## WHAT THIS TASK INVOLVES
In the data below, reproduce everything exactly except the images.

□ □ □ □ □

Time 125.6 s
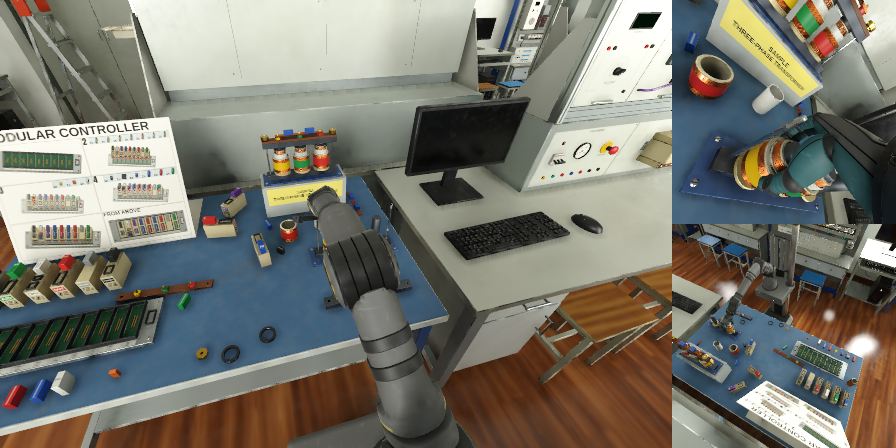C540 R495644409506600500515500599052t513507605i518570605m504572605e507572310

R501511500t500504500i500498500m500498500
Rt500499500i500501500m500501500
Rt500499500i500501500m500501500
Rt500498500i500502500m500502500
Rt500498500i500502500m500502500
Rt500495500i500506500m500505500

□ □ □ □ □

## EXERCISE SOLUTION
Time 125.6 s
C540 R495644409506600500515500599052t513507605i518570605m504572605e507572310

R501511500t500504500i500498500m500498500
Rt500499500i500501500m500501500
Rt500499500i500501500m500501500
Rt500498500i500502500m500502500
Rt500498500i500502500m500502500
Rt500495500i500506500m500505500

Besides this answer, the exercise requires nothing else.